The Frog’s Story
Frog princess is a far and near famous big beautiful frog 🐸, she wanted to find a clever husband, so set up a challenge, contest: there are continuous board, because the material is different, each board can jump the maximum distance is limited, to recruit the young talent, need to judge, whether can jump to the last board.
Let’s take a look at the input parameters: an array of non-negative integers, with the frog at the first position in the array, and each element in the array representing the maximum length you can jump at that position. The output is simpler: can jump.
Their thinking
According to the general thinking, DFS can certainly be done, but it should not be the most efficient. So, recursively, dynamic programming, and see if there’s any possibility of using a greedy algorithm, and if there’s a greedy algorithm, that might be the simplest path.
Fortunately, this problem can be done either by DFS, dynamic programming or greedy algorithm. I prefer this kind of problem. It is easy to improve by comparing and summarizing different approaches from different ideas. Without further ado, let’s take a look at each one.
Fancy easing the bit in
DFS depth-first algorithm
The most straightforward solution is to perform a RECURSIVE DFS search based on every possible jump distance per board. This algorithm is brainless and has obvious disadvantages: high time complexity and high probability of timeout.
Another Angle: Aim for the last plank. So go ahead and find all the boards that you can jump to, and then target those boards recursively. This algorithm is also mediocre speed, is an optimized version of DFS.
Sure enough, run timeout, frog frog tears.
Dynamic programming
We define an array dp, where dp[I] represents the maximum range that can currently be covered. If the current position is reachable, it is simple to determine whether dp[i-1] is less than I. If it is less than I, it is unreachable. If reachable, update dp[I] = Max(dp[i-1], I +nums[I]).
As can be seen from the execution results in the figure above, the data executed according to dynamic planning is a leap forward compared to DFS, with time consumption reduced by 2/3 and memory consumption reduced by more than 100%. The time complexity should already be optimal. Later, it depends on whether the space can be optimized.
Greedy algorithm
Greedy algorithms, as the name suggests, are greedy enough. If the current board can jump farther than the current board can reach, jump to the current board, otherwise stay on the current board first. Follow this rule and jump to the last board, always standing on the farthest board you can jump. If there is a position in the middle that is unreachable, it is impossible to jump, because on the greedy basis, the current point is already the largest coverage, if this can not jump, other ways can not.
We can see this code, simple and elegant, time-consuming to meet expectations, after writing to their own like 👍, frog prince also have to thank me!
But if you think about it, the code above could have been much cleaner. Because the jump point is not necessary in this case, in other words, we can go from focusing on the jump point to focusing on the distance. The optimized code is as follows, isn’t it clearer?

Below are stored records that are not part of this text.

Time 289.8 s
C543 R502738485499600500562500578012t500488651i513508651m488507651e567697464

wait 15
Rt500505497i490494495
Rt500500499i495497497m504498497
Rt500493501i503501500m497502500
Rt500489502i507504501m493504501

It’s nothing to make a simple thing complicated. To do complex things more simple, is the key to ability improvement!
The inverse method
In fact, this problem to do here, but also make a feeling. And I thought, is there another way?
Think about it from another perspective, most of the previous forward derivation, but DFS is backward walking, indicating that inverse derivation is feasible, but we dislike DFS efficiency is too low.
For a target position, we move forward to find the nearest board to jump to that position and use that board as our new target. And if you keep going backwards, if you eventually get to the first piece of wood, which is where we started, then you can jump from the beginning to the end.
Notice, let’s think about it a little bit differently than DFS, which is based on the current position, recursively from back to front, all the way to the current board, going through multiple branching paths; And this kind of inverse, which just kind of moves forward, is order n.
Frog frog’s analyse
When viewed from the side of a mountain, all roads lead to Rome. There are so many ways of thinking in a simple springboard movement. Do one thing to the extreme, we will also harvest a lot. To solve algorithm problems, we should not only try beats 100%, but further pursue to thoroughly do all kinds of methods. Each method may have its own advantages and disadvantages, and it is possible to add a restriction condition, so the current optimal solution will become a dead end.
Of course, the most important thing is that this habit trains us to think in a different way. Whether in school or at work, you can give several solutions to a problem, but can’t be the prettiest guy on the street?